I recall an HN post from some years back: Someone was describing their time in Navy around the 70s or 80s. They’re job was to perform maintenance on some sort of electronic system on ship. They mentioned the training in electronic design repair they were given in the Navy and how good it was, setting them up for an EE degree later in life quite well. They went on to describe that nowadays no one does that. That job now involves removing modular commercial off the shelf hardware components, sticking them on diagnostic machines and maybe ordering by a replacement or running a calibration. No useful technical skill or knowledge learned. LLM driven development feels like a rough analog in software. Sure, there’s going to be new jobs created, they’ll just be less valuable and worse across almost every factor. I could maybe be content with it if they didn’t just claw back remote work. Why the fuck should I still be sitting in an office hours a day when the agents do all the real work.

byronturncoat

This reflects many of the same things that I've been feeling.
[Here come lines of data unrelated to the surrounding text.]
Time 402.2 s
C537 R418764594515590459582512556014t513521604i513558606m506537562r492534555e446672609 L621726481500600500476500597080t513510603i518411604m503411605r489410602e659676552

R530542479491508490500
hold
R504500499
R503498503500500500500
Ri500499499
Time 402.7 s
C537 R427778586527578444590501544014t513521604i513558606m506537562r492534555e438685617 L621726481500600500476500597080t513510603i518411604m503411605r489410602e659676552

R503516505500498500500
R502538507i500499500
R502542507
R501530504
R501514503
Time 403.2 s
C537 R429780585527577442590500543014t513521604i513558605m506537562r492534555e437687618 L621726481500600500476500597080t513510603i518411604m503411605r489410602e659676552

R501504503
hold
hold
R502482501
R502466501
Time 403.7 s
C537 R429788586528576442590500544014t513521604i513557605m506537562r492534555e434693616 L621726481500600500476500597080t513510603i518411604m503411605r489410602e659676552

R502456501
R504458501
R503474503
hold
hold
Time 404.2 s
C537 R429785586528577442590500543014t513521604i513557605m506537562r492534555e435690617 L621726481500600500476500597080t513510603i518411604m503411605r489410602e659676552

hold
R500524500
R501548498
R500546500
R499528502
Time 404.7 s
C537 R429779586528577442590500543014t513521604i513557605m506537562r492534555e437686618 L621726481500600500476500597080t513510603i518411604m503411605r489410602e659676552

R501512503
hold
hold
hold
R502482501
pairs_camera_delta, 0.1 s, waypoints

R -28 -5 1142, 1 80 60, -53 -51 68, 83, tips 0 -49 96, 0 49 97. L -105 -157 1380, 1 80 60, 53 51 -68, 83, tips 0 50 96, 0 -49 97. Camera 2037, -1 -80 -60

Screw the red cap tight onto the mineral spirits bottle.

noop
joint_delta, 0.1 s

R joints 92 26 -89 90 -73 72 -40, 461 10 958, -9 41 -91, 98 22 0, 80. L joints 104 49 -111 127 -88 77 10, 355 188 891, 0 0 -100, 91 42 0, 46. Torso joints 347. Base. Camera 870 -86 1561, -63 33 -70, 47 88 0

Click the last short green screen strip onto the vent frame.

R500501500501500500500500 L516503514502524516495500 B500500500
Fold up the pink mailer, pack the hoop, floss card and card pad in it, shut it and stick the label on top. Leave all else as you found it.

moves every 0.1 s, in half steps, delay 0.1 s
It's almost a feeling of grief at the lost of a career I really loved. Software engineering is starting to be unrecognizable to me. Even if you're a solid software engineer and do your best to keep up in an AI world, you have to deal with all the indirect impacts that AI has had on collaboration, code quality, management decisions, product decisions, etc. I don't have a solution and I'm really struggling to figure out what I want to do next. I've been unable to identify something that could provide me with income that hasn't been equally harmed by AI. I'm open to suggestions. All that being said, I'd join such a support group

DamnInteresting

I don't like generative AI/LLMs. They strip the enjoyable parts out of the work and leave only the tedium, and they cannot be relied upon. Never mind that they're essentially large-scale open source license violators. My employer has been encouraging us to use LLMs in our coding work, and I've been resisting, but their encouragement is rapidly converting into requirement. We have to start submitting reports from Claude showing how much we utilized it. I've been desperately wanting to return more of my time to writing, and this LLM push has been the last psychological shove I needed to start moving away from the industry[1]. I'm sure I'll still code for fun, and for my own projects, but I think I'm going to be done with day-job coding unless AI turns out to be a bubble and/or the upcoming unsubsidized price tags throw cold water on the whole enterprise. If I can't make a living with writing, I may have to open a Cajun food truck or something. [1] https://news.ycombinator.com/item?id=48847511

boogieknite

The feeling comes and goes. I'm a hands-on learner. Peers show me their agentic workflows. I'll nod and ask questions and tell them it's cool. But inside I'm spinning out fearing my future will look like these workflows. However, then time passes and that workflow or prototype amounts to nothing but spent credits and time. Then I relax. I'm still part of the problem. I use these tools as a "better google" and require reference links to all of it's assertions. I keep finding myself considering going into nursing or some other in-demand, well-paying job and wonder if I wait long enough the shift will be subsidized somehow.